From panic buying toilet paper and eggs to the boost in ecommerce, it’s safe to say that 2020 was a year like no other for nearly every business, in every industry, in every region. In fact, according to a recent report, 90% of companies expect the disruption of global supply chains caused by the pandemic to have a lasting impact on their business, with the majority (97%) of respondents agreeing that their network needs more transparency and better visibility.

Despite COVID-19 causing major upheaval for procurement professionals around the world, it has also accelerated trends that will not only lead to the diversification and localisation of supply chains, but also increase the need for digitalisation and end-to-end visibility. As a result, the tough lessons learned on managing supply chains in a crisis can help companies emerge stronger post pandemic, and can even drive lasting change. 

Establishing digital and partner connectivity 

In the midst of transformation, it’s critical that procurement leaders are prepared to withstand incoming shocks and respond quickly. This is where digitisation and strong partner relationships are so important. I like to call this a pivot in the traditional buyer-supplier relationship. The rapid supplier innovation we are seeing means that buyers in many areas really strive to be or become a buyer-of-choice to their suppliers.
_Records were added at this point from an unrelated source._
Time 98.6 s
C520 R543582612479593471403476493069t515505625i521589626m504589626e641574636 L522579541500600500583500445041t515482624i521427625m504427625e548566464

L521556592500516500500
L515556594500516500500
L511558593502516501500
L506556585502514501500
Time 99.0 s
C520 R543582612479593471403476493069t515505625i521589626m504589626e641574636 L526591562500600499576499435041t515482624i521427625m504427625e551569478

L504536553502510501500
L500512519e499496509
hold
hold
What does that mean? It means working closer, paying faster, raising the importance of fair and clean trade, and finding win-win situations for both parties to optimise trade. Making sense of data and digital communication sits at the core of this.

Leaders must have a pulse on the ‘digital heartbeat’ of their operations to know where they might be able to withstand risk and where they cannot. Based on recent findings from the Agile Procurement Insights Research conducted by SAP in collaboration with Oxford Economics, procurement functions that make greater use of technology – including AI and automation – achieve stronger business benefits, including better supplier performance, greater operational efficiencies and cost savings, stronger compliance and improved transaction accuracy. 
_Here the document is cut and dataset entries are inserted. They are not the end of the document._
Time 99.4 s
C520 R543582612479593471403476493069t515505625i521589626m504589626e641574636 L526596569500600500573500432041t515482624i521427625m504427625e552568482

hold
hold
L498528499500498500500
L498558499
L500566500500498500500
And it’s clear that procurement digital transformation pays off through improved efficiency and cost savings. In fact, 81% of leaders say that digital transformation of their procurement function has improved supplier performance management. One SAP customer, NTT DATA Services, was even able to save $125M by digitising its procurement operations, which also helped the company protect itself from potential supplier disruptions. When leaders treat suppliers as partners, they collaborate more effectively (digitally) and build strategic, trusting relationships that go far beyond transactions. For this reason, suppliers should be viewed as heroes and valuable co-innovation partners that can help organisations be more agile and resilient to incoming shocks. When people come together, they achieve more.  
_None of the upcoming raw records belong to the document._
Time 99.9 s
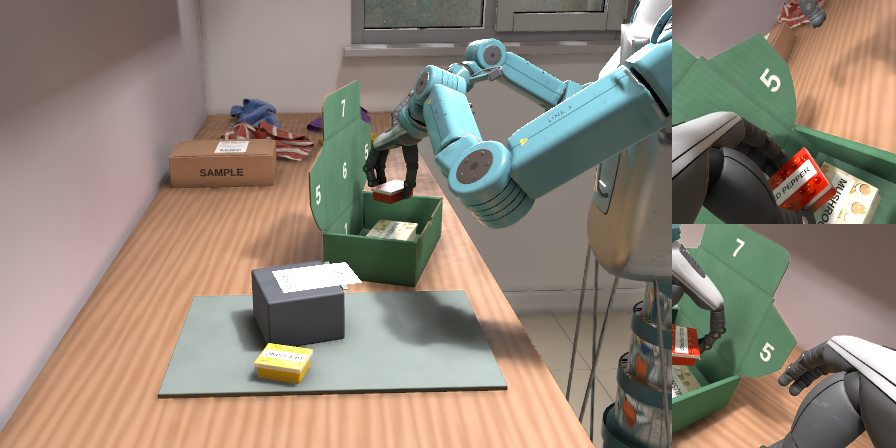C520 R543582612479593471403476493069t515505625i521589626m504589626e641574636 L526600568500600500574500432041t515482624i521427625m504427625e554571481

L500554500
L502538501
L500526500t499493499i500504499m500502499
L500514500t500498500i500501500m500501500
"A business' future ability to pivot will have a lot to do with maintaining the flow of information in the supply network through digital channels and collaboration with a partner ecosystem"

undefined

Henrik Smedberg, Head of Intelligent Spend Management, UKI, SAP

Agility and Visibility 

A business’ future ability to pivot will have a lot to do with maintaining the flow of information in the supply network through digital channels and collaboration with a partner ecosystem. Leaders in the procurement industry use supplier collaboration solutions to automate and speed transactions with suppliers. According to the above research, the vast majority – 92% – use a network to collaborate with suppliers and 61% use cloud-based collaboration solutions as their primary means of collaborating with external partners on key supply chain processes. Once connected and data is flowing back and forth, companies will be more risk-aware and can use that to power increased productivity and efficiency. 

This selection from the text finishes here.